No entiendo cómo la Conferencia Episcopal se opone a la memoria histórica con el argumento de que «abre heridas». Sin embargo, tiene desde hace años la terrible y peligrosa obsesión de promover beatificaciones y subir a los altares a los que ella denomina mártires de la guerra civil. Desgraciadamente, en una guerra civil siempre hay mártires y dolor en ambos lados. Cada uno lucha y muere o es asesinado por sus ideologías o sus creencias, y todas son legítimas mientras no atenten contra la vida y la libertad del ser humano. Una guerra civil es compleja, en ella afloran odios y cuestiones personales. El sufrimiento y el dolor, en una guerra entre hermanos, no es patrimonio de nadie.

No entiendo, porque no es cierto, que la Conferencia Episcopal incluya a «toda la sociedad» en estas beatificaciones, «como una gracia de bendición y de paz», cuando hay una sociedad a la que niega su legitima memoria. En realidad, solo señala a su particular y propia sociedad porque incluso no todos los miembros de la Iglesia están de acuerdo con esta política.

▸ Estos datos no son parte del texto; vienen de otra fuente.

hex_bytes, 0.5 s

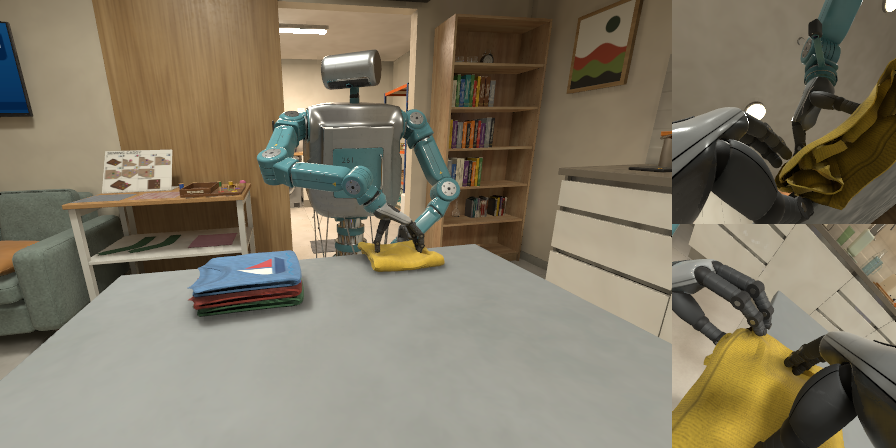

Entre mis manos tiembla una copia de la carta de despedida a su familia del rector Peset, escrita desde la cárcel Modelo de Valencia en 1941, antes de su fusilamiento por mandato de aquel general que entraba en la iglesia bajo palio. Entre otras cosas dice a sus hijos: «Sustituidme ya que el destino me ha elegido como instrumento de su injusto dolor. Confío, seguro en Dios, en que algún día mi patria os devolverá mi nombre como el de un ciudadano que jamás hizo más que servirla cumpliendo sus deberes legales. Todavía un consejo: amad al prójimo y respetaos a vosotros mismos. Procurarlo con sinceridad es, ya, ser humanamente buenos y sólo conseguirlo es, además ser felices». Y termina: «Perdonad a todos como yo espero ser perdonado». A modo de postdata escribe: «Anita mía, siento tu dolor que evitaría si ello pudiera ser multiplicado por mil el mío. Voy a buscar a mi madre».

¿Se le ha pasado por la cabeza a la Conferencia Episcopal canonizar a este mártir de la guerra? Y yo tengo setenta años y ya no me callo.